El trabajo de Pääbo ha supuesto aquí un
cambio decisivo. La posibilidad de conocer genomas antiguos que se nos brinda ahora está
permitiendo describir nuevas especies a partir de los datos genéticos: en el
año 2008 se descubrió, en las cuevas de Denisova, al sur de Siberia, un pequeño
fragmento del hueso de un dedo.

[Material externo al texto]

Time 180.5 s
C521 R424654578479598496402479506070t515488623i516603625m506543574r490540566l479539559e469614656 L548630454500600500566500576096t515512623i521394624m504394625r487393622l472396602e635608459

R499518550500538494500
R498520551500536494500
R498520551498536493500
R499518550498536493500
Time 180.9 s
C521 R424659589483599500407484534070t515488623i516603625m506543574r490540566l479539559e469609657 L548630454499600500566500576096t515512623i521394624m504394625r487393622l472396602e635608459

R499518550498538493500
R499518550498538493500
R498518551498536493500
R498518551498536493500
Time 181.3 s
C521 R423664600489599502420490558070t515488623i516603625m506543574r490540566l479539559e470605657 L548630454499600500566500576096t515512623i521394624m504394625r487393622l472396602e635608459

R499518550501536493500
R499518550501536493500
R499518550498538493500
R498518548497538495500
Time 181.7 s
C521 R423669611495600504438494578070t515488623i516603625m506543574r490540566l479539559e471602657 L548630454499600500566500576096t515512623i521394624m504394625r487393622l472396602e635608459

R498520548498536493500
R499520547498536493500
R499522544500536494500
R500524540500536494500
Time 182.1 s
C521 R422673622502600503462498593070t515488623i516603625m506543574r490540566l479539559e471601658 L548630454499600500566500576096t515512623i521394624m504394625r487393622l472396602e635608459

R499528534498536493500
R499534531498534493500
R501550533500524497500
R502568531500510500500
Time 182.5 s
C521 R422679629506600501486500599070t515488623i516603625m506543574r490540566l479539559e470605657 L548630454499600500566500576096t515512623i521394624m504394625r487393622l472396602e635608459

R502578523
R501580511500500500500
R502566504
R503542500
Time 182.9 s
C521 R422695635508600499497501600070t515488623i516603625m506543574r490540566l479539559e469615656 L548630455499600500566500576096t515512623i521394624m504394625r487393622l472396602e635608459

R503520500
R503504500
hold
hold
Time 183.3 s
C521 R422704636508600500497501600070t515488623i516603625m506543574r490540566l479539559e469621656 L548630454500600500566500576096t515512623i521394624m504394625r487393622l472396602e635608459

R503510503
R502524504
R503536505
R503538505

El estudio de su genoma ha permitido saber que
procede de una niña de entre 3 y 5 años perteneciente a una especie hasta
entonces desconocida; poco tiempo después se encontraron dos dientes que
resultaron ser de dos individuos distintos de la misma especie, llamada de
momento -hasta que se alcance un acuerdo entre los especialistas- Denisoviano.
Y a partir de su genoma, comparando con poblaciones humanas actuales, se sabe ahora que el
denisoviano se separó del neandertal después de que lo hiciera nuestra especie,
y que, en su emigración hacia el este, siguió una ruta costera por el sur de
Asia y alcanzó las islas Filipinas y Australia. Nada de todo esto se habría
podido conocer si los estudiosos se hubieran limitado a discutir sobre formas,
perfiles, orificios y crestas.
El doctor Pääbo ha descubierto nuevos
caminos para el conocimiento de nuestro pasado. Y sus discípulos en distintos
lugares del mundo están ya explorando esos caminos.